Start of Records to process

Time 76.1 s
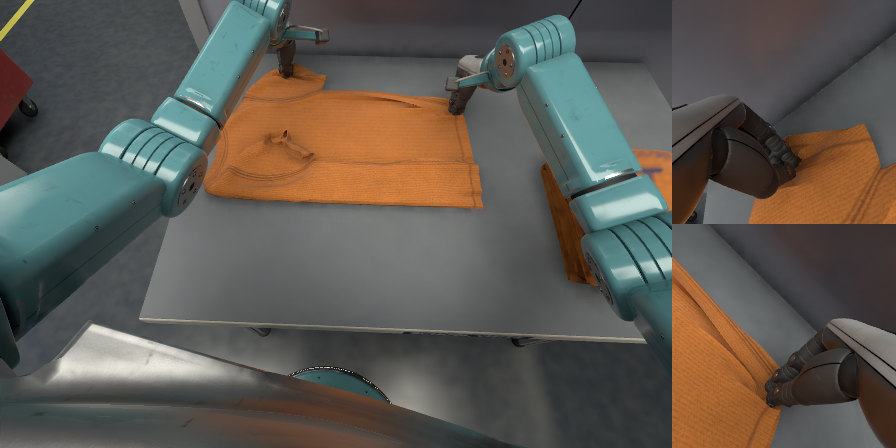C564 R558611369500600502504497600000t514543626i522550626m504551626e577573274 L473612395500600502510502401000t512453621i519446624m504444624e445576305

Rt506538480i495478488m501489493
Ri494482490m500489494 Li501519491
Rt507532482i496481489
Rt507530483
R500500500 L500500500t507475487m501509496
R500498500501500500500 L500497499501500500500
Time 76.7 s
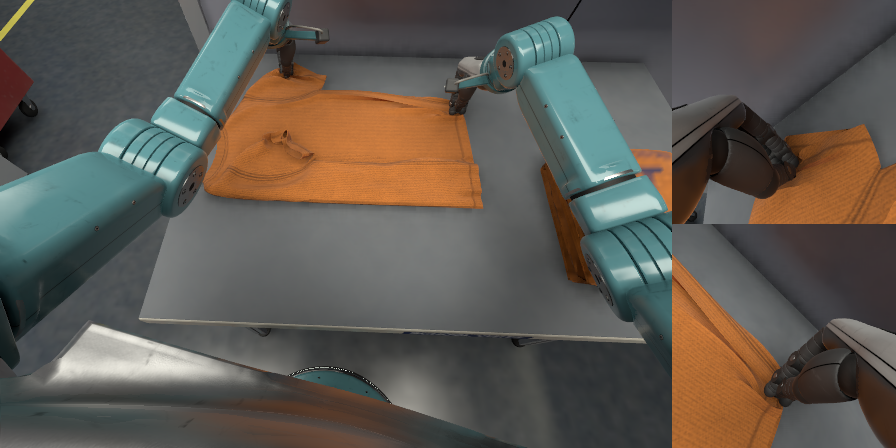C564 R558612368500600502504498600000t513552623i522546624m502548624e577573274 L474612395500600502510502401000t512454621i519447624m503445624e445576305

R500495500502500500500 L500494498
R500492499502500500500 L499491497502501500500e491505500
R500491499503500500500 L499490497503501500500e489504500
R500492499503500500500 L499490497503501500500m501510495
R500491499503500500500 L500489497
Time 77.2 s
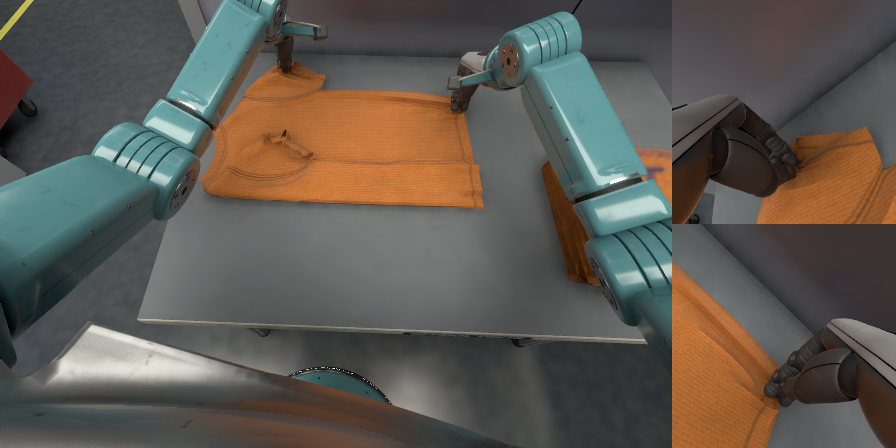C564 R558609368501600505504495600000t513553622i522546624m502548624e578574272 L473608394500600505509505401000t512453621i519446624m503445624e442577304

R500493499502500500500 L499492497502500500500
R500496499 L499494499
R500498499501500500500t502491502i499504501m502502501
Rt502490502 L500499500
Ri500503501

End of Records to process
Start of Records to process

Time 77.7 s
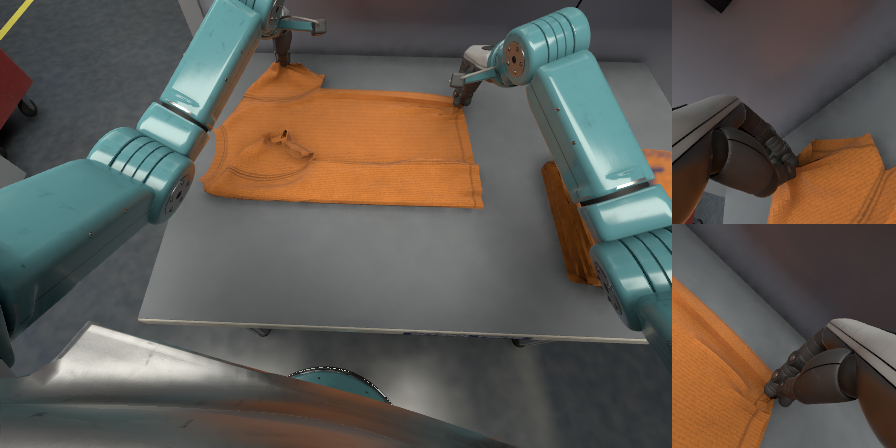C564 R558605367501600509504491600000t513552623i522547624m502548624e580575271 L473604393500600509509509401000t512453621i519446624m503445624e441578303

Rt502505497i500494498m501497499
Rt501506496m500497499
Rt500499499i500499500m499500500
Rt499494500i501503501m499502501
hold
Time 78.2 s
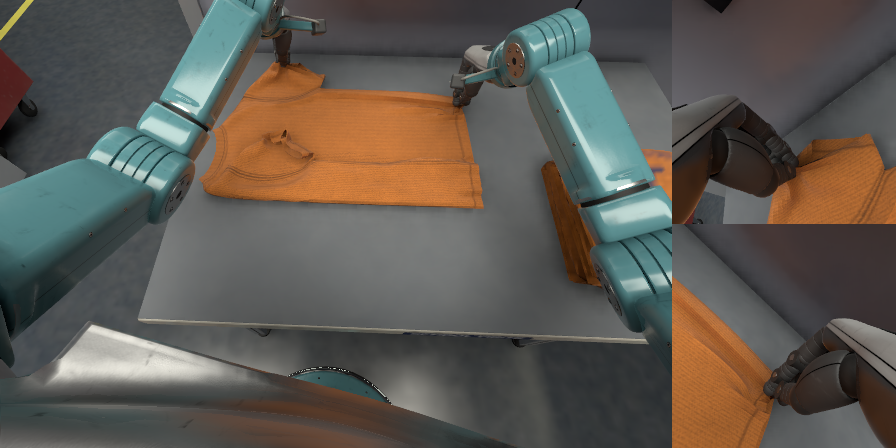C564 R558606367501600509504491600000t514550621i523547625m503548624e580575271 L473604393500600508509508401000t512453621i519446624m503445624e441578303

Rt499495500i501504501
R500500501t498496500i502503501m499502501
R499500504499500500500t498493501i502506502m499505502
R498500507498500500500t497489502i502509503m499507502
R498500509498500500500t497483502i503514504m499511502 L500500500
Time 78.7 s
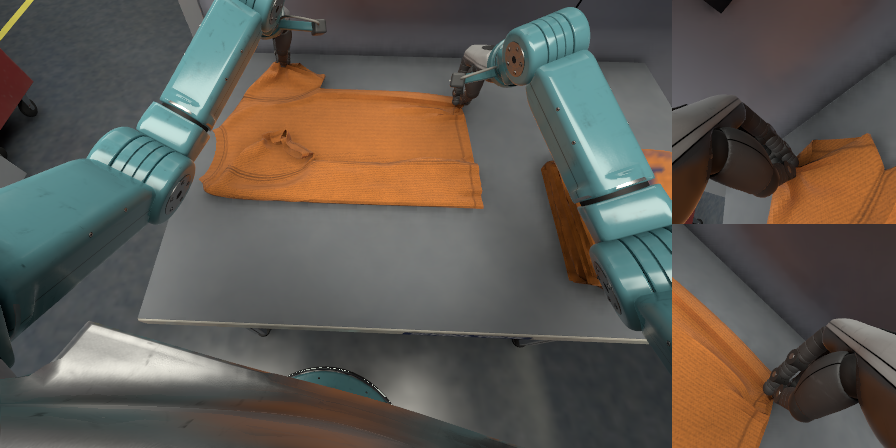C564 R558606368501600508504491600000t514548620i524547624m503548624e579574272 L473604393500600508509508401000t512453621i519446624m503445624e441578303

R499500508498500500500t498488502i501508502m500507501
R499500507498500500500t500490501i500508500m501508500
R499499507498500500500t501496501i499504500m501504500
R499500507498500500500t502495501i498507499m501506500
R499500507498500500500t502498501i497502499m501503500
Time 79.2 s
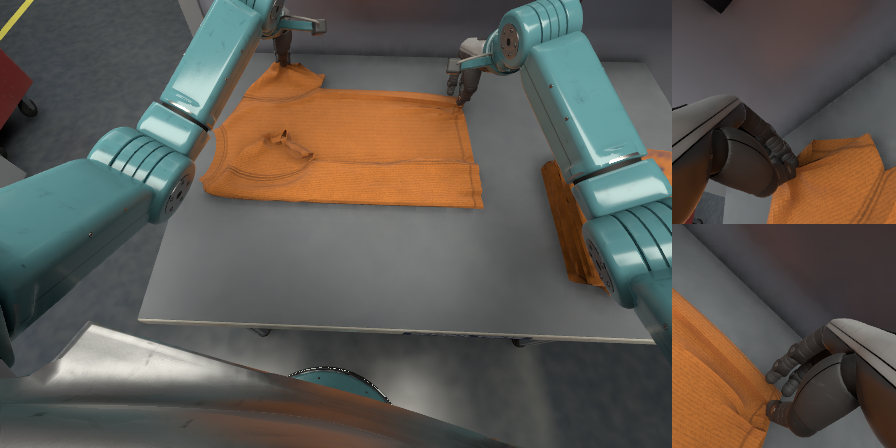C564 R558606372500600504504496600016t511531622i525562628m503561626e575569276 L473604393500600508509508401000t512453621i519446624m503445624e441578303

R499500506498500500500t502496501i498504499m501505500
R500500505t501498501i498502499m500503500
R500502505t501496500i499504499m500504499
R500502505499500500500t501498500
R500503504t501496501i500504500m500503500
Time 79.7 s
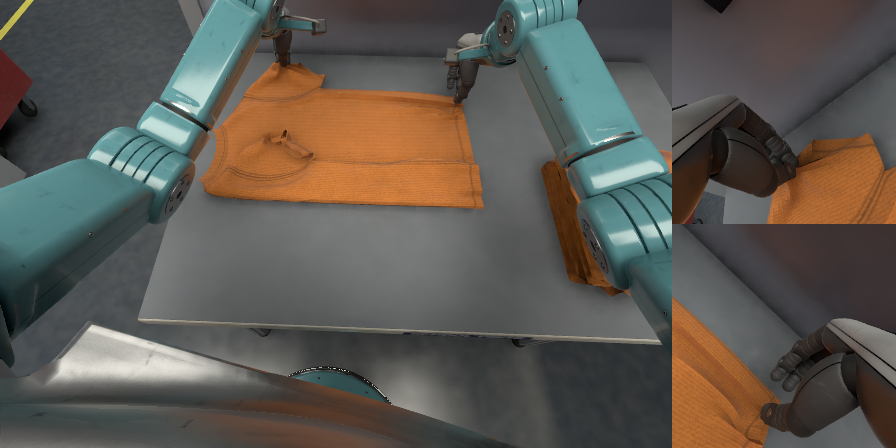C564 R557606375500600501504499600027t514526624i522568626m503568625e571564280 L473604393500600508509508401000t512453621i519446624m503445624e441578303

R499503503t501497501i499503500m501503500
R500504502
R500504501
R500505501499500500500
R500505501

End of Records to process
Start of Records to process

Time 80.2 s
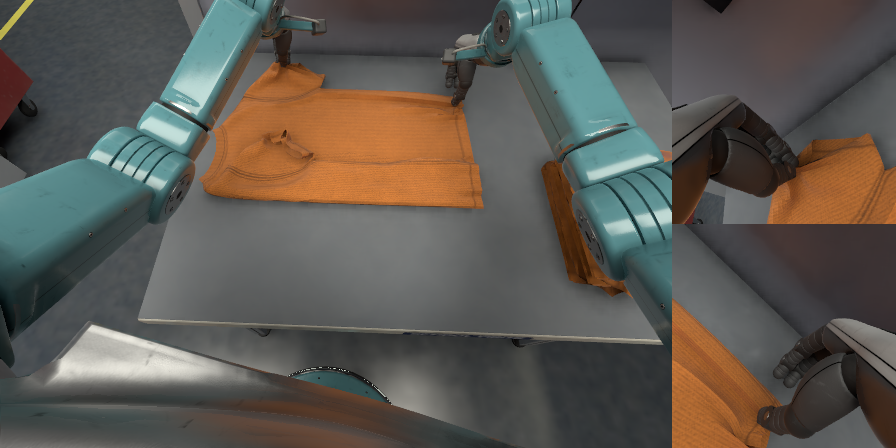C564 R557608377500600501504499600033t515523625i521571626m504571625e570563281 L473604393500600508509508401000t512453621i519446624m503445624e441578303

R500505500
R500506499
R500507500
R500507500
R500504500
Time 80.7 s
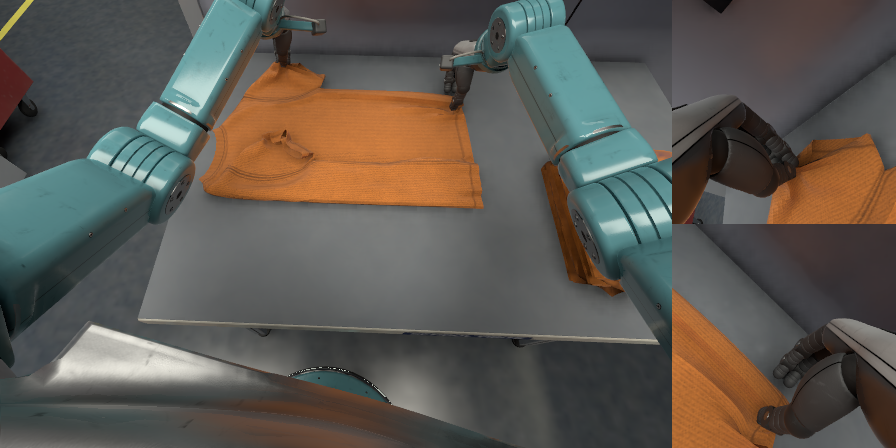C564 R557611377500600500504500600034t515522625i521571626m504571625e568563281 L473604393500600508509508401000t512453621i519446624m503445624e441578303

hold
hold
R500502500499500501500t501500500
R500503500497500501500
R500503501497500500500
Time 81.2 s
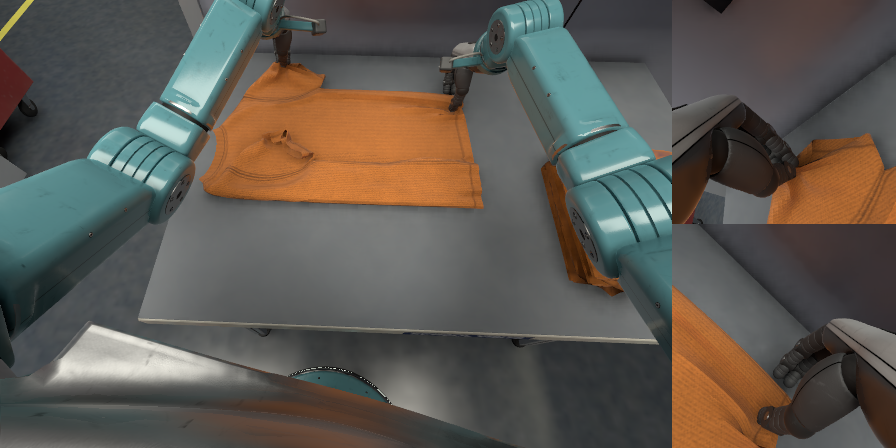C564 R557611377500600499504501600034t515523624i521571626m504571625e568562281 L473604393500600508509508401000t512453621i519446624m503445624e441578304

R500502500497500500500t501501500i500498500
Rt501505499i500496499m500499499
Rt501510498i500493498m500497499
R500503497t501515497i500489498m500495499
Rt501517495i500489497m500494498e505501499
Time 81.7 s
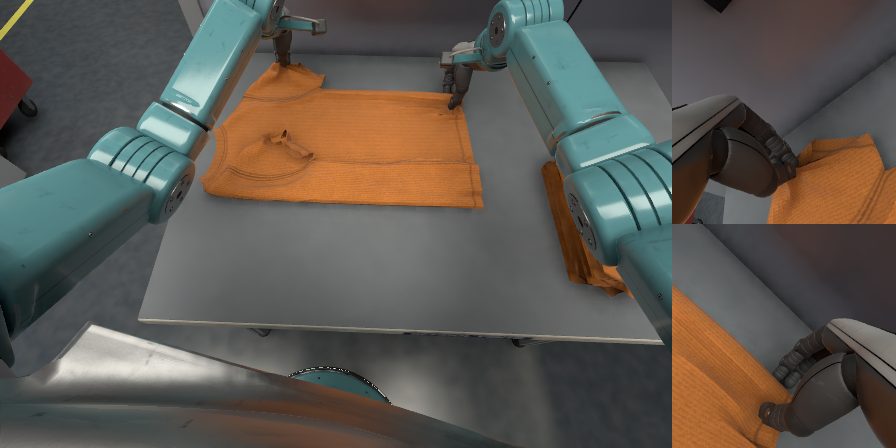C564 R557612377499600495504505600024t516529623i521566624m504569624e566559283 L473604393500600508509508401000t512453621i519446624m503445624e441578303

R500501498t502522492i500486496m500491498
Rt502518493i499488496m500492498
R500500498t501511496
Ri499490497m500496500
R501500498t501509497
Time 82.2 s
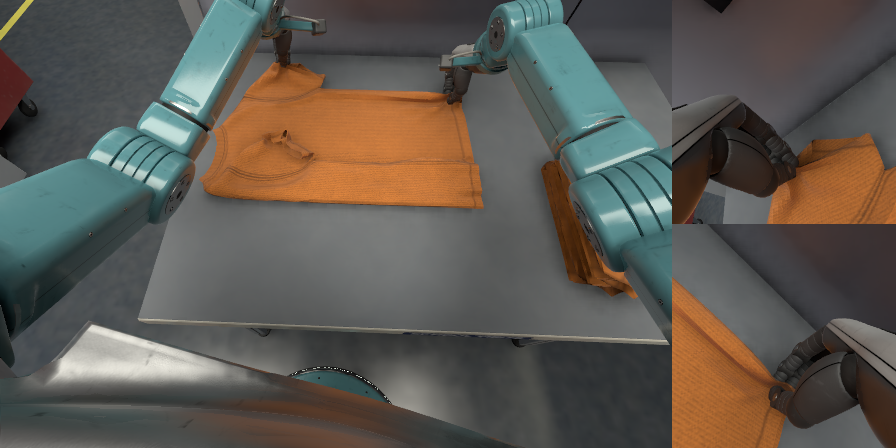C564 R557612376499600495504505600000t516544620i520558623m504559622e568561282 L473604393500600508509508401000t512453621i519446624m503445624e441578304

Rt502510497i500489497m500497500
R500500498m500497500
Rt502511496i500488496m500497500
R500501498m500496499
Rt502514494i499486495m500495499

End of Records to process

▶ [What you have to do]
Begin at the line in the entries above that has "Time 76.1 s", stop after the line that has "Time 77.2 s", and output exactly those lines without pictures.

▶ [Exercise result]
Time 76.1 s
C564 R558611369500600502504497600000t514543626i522550626m504551626e577573274 L473612395500600502510502401000t512453621i519446624m504444624e445576305

Rt506538480i495478488m501489493
Ri494482490m500489494 Li501519491
Rt507532482i496481489
Rt507530483
R500500500 L500500500t507475487m501509496
R500498500501500500500 L500497499501500500500
Time 76.7 s
C564 R558612368500600502504498600000t513552623i522546624m502548624e577573274 L474612395500600502510502401000t512454621i519447624m503445624e445576305

R500495500502500500500 L500494498
R500492499502500500500 L499491497502501500500e491505500
R500491499503500500500 L499490497503501500500e489504500
R500492499503500500500 L499490497503501500500m501510495
R500491499503500500500 L500489497
Time 77.2 s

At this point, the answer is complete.